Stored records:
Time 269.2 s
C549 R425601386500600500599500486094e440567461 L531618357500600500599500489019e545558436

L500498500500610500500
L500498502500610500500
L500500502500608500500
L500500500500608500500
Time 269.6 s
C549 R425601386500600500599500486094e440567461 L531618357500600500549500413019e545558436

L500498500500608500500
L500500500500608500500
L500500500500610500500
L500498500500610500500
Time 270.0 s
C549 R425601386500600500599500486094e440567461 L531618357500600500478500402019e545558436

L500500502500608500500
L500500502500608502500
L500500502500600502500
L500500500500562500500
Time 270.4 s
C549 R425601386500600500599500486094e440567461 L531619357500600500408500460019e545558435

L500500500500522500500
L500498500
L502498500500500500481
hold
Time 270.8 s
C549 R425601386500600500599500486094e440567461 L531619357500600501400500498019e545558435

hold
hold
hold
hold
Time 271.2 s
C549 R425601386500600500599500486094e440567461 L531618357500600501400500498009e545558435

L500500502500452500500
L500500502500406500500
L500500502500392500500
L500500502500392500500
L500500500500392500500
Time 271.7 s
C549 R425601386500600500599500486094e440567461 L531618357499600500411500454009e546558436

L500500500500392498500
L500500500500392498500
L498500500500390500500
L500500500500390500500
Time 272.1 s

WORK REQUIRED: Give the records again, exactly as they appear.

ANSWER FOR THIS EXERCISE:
Time 269.2 s
C549 R425601386500600500599500486094e440567461 L531618357500600500599500489019e545558436

L500498500500610500500
L500498502500610500500
L500500502500608500500
L500500500500608500500
Time 269.6 s
C549 R425601386500600500599500486094e440567461 L531618357500600500549500413019e545558436

L500498500500608500500
L500500500500608500500
L500500500500610500500
L500498500500610500500
Time 270.0 s
C549 R425601386500600500599500486094e440567461 L531618357500600500478500402019e545558436

L500500502500608500500
L500500502500608502500
L500500502500600502500
L500500500500562500500
Time 270.4 s
C549 R425601386500600500599500486094e440567461 L531619357500600500408500460019e545558435

L500500500500522500500
L500498500
L502498500500500500481
hold
Time 270.8 s
C549 R425601386500600500599500486094e440567461 L531619357500600501400500498019e545558435

hold
hold
hold
hold
Time 271.2 s
C549 R425601386500600500599500486094e440567461 L531618357500600501400500498009e545558435

L500500502500452500500
L500500502500406500500
L500500502500392500500
L500500502500392500500
L500500500500392500500
Time 271.7 s
C549 R425601386500600500599500486094e440567461 L531618357499600500411500454009e546558436

L500500500500392498500
L500500500500392498500
L498500500500390500500
L500500500500390500500
Time 272.1 s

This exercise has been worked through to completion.